2. **Subtract This Power of 2 from 10:**
- \(10 - 8 = 2\)
- Now, you need to represent 2 in binary.
3. **Find the Largest Power of 2 Less Than or Equal to 2:**
- The powers of 2 are: \(2^0 = 1\), \(2^1 = 2\)
- The largest power of 2 less than or equal to 2 is \(2^1 = 2\).
4. **Subtract This Power of 2 from 2:**
- \(2 - 2 = 0\)
- The remainder is 0, so you’re done with the conversion.
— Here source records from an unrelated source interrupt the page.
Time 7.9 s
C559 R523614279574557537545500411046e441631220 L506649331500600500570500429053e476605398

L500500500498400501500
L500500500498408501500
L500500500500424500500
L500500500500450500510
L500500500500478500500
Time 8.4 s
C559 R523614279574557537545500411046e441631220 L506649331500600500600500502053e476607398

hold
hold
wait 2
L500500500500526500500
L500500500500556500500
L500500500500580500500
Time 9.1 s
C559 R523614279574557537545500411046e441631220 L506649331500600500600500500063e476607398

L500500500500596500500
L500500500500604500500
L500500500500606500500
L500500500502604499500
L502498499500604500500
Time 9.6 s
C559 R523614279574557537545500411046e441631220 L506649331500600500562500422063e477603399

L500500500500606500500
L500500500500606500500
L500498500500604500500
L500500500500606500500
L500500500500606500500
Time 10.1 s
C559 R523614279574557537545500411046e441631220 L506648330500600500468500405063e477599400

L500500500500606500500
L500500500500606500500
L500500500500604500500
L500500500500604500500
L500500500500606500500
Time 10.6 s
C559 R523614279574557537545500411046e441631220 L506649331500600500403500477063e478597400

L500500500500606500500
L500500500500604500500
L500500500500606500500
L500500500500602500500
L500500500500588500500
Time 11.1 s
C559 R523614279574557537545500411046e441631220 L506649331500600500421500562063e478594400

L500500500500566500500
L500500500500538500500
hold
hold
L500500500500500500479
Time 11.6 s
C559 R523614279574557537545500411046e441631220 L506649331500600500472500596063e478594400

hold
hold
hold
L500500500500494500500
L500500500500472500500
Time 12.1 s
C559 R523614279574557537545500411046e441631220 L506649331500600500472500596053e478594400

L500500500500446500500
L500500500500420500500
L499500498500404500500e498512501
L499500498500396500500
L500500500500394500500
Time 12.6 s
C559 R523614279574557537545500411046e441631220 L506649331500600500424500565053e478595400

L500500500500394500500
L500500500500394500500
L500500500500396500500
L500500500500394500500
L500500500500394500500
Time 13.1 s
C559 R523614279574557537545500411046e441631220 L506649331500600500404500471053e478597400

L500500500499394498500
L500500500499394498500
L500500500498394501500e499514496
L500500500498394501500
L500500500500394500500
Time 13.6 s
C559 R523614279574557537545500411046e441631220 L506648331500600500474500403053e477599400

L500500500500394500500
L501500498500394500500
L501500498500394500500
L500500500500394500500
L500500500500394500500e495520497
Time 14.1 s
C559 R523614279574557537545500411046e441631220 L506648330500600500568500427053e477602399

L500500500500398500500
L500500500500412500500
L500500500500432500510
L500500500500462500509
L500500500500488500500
5. **Write the Binary Representation:**
- To write the binary representation, you place 1s in the positions corresponding to the powers of 2 used, and 0s in the positions not used. For 10, the positions are \(2^3\) and \(2^1\):
- \(2^3\) (8) → 1
- \(2^2\) (4) → 0
- \(2^1\) (2) → 1
- \(2^0\) (1) → 0
- Therefore, 10 in binary is written as \(1010_2\), where the subscript \(2\) indicates that this number is in base-2.
So, the binary representation of the decimal number 10 is \(1010\).